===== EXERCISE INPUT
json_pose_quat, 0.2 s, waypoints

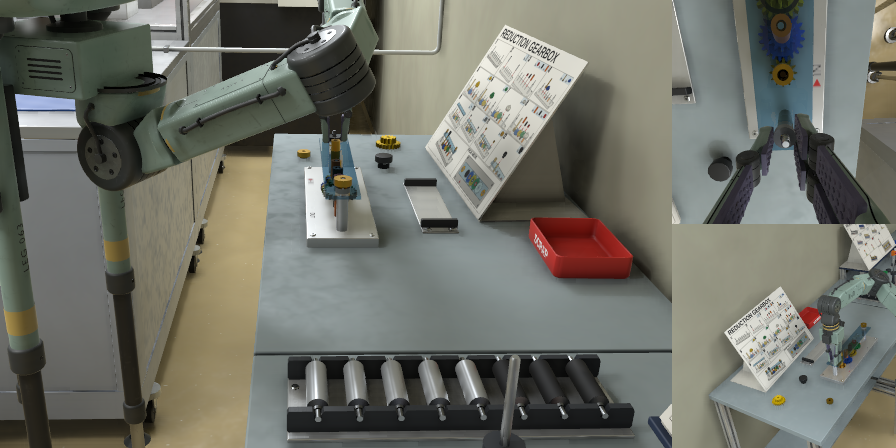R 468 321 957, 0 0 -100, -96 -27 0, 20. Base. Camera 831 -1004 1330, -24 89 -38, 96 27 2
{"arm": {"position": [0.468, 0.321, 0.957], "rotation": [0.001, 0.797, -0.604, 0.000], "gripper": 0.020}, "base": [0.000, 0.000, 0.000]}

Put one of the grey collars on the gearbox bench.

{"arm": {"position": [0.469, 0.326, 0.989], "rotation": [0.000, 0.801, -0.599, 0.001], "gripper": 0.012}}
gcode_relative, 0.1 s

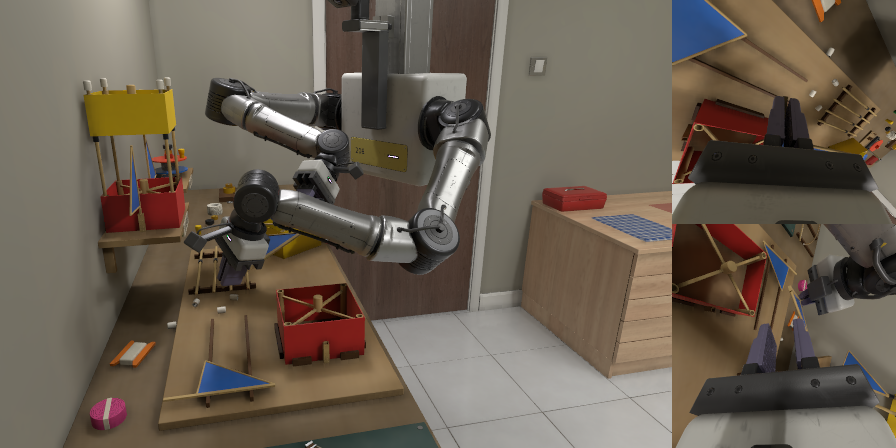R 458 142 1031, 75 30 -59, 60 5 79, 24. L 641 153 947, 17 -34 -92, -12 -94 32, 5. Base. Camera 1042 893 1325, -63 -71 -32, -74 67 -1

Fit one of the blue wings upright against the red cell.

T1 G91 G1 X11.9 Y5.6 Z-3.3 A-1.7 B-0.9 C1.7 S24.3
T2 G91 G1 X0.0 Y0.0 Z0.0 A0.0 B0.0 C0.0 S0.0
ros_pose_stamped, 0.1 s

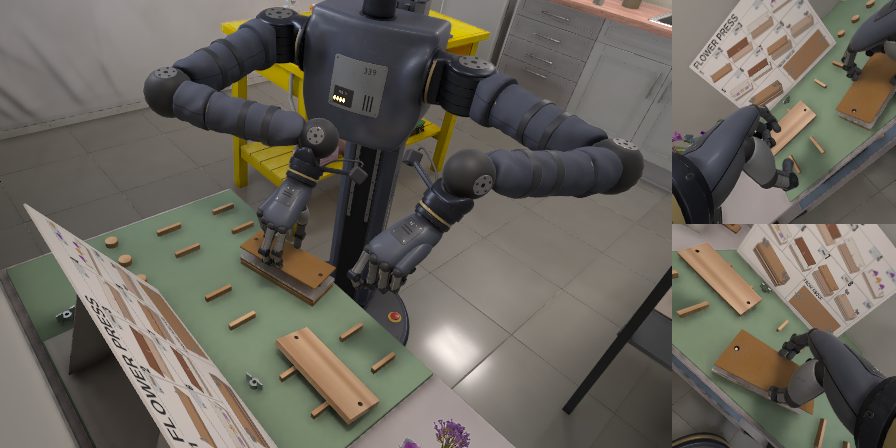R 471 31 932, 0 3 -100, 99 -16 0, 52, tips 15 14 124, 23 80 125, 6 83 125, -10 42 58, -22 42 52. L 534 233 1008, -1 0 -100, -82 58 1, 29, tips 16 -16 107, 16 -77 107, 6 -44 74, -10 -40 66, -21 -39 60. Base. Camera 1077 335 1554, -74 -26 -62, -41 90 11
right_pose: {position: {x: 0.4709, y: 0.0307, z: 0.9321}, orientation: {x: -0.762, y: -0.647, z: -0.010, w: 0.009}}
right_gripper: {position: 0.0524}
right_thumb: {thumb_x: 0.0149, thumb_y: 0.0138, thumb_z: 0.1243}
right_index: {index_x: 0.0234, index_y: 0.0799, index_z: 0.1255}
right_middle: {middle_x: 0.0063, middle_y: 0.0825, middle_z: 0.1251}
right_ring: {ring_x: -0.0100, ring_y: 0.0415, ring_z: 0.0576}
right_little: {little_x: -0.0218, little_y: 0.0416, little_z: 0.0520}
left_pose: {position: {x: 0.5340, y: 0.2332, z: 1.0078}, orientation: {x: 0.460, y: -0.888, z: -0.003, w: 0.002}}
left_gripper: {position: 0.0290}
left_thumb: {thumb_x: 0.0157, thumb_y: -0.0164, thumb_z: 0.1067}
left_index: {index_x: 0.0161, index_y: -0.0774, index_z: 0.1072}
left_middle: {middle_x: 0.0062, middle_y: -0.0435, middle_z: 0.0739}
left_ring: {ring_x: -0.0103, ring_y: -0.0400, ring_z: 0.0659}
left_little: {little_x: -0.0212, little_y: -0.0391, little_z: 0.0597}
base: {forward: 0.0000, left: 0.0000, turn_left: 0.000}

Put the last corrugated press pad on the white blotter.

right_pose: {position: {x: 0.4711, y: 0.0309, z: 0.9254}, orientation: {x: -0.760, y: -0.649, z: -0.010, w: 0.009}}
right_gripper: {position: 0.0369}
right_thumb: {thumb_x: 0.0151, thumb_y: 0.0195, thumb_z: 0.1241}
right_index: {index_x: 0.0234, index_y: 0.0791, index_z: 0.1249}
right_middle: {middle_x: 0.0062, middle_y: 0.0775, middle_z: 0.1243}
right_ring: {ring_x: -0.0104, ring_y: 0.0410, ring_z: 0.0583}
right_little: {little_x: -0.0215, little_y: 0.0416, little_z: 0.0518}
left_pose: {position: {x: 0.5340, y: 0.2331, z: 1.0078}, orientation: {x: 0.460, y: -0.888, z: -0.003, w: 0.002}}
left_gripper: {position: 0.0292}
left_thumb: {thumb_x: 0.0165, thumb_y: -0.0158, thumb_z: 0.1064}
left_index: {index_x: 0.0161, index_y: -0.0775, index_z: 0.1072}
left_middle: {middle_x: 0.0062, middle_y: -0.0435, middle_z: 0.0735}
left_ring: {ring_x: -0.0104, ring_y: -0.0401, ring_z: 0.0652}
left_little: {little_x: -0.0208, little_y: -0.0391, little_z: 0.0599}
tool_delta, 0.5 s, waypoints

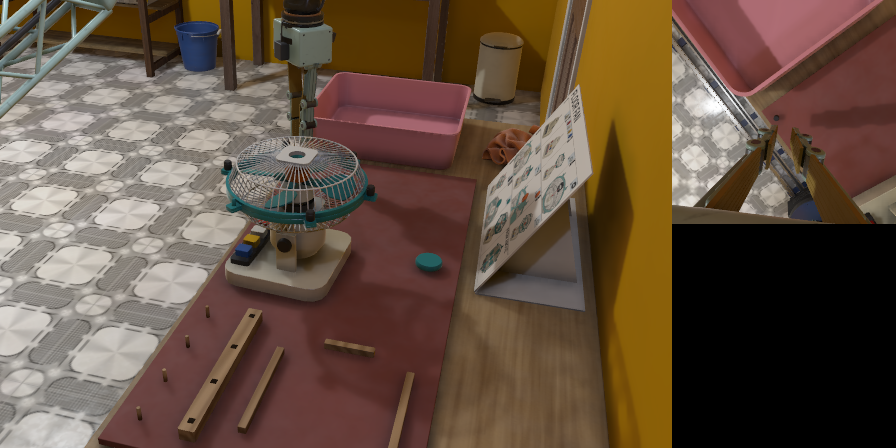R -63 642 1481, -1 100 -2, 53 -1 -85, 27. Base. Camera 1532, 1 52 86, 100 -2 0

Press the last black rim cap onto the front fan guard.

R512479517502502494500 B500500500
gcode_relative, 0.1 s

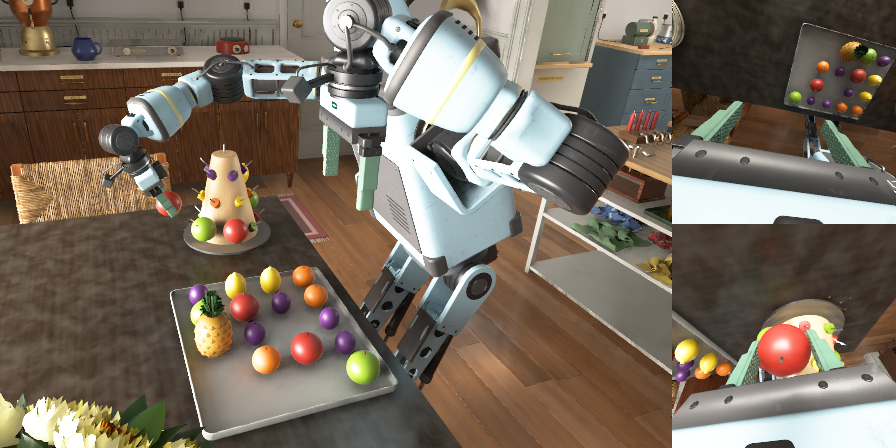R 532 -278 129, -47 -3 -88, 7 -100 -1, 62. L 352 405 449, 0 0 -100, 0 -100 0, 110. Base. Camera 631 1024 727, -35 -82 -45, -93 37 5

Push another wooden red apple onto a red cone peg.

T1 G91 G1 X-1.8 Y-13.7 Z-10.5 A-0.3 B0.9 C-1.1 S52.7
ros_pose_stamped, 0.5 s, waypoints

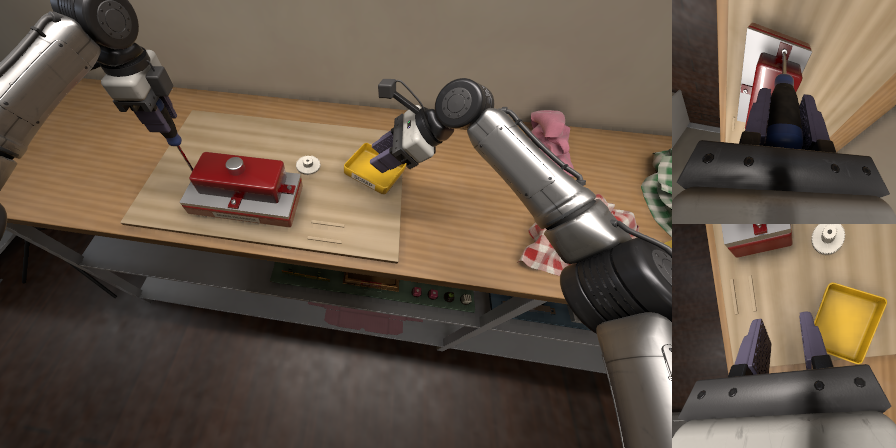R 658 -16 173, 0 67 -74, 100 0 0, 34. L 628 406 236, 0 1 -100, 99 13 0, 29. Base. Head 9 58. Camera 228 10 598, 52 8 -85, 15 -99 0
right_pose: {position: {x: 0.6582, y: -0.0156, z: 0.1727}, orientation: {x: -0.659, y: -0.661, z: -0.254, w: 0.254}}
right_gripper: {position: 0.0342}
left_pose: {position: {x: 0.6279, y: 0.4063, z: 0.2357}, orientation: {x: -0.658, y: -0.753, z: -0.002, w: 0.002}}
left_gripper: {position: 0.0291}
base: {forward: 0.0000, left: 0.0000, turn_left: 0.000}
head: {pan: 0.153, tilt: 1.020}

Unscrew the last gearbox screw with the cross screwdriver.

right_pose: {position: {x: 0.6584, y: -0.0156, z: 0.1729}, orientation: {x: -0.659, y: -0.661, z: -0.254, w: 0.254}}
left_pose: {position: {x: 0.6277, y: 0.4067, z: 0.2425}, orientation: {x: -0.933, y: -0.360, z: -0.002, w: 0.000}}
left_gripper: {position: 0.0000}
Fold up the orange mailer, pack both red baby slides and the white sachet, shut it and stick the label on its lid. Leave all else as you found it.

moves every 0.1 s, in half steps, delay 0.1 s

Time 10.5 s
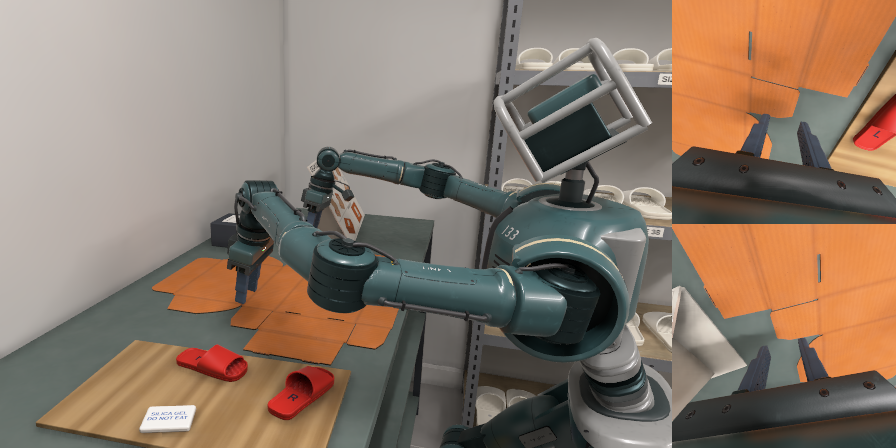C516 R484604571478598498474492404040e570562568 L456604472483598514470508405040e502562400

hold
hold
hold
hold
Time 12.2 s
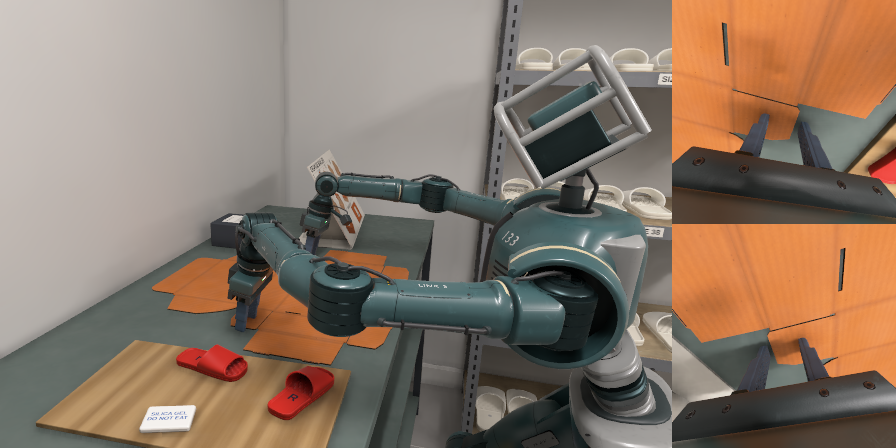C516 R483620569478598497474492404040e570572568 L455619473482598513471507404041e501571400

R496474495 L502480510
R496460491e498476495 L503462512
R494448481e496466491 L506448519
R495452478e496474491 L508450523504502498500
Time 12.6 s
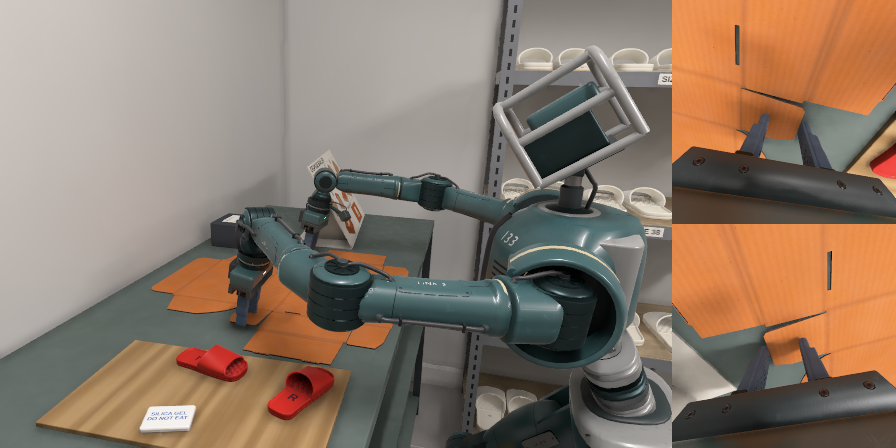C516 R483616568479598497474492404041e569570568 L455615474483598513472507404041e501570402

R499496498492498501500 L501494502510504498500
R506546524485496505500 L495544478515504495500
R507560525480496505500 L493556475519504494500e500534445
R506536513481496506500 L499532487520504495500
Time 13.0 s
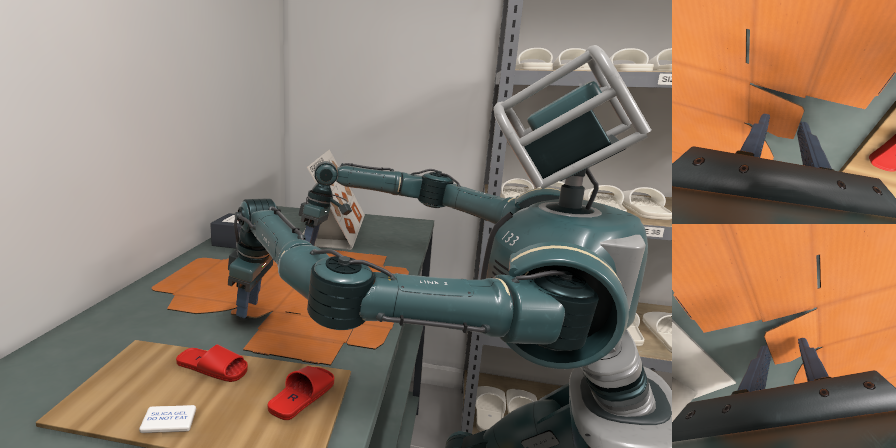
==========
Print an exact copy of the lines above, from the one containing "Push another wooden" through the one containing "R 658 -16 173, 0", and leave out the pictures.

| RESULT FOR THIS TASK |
Push another wooden red apple onto a red cone peg.

T1 G91 G1 X-1.8 Y-13.7 Z-10.5 A-0.3 B0.9 C-1.1 S52.7
ros_pose_stamped, 0.5 s, waypoints

R 658 -16 173, 0 67 -74, 100 0 0, 34. L 628 406 236, 0 1 -100, 99 13 0, 29. Base. Head 9 58. Camera 228 10 598, 52 8 -85, 15 -99 0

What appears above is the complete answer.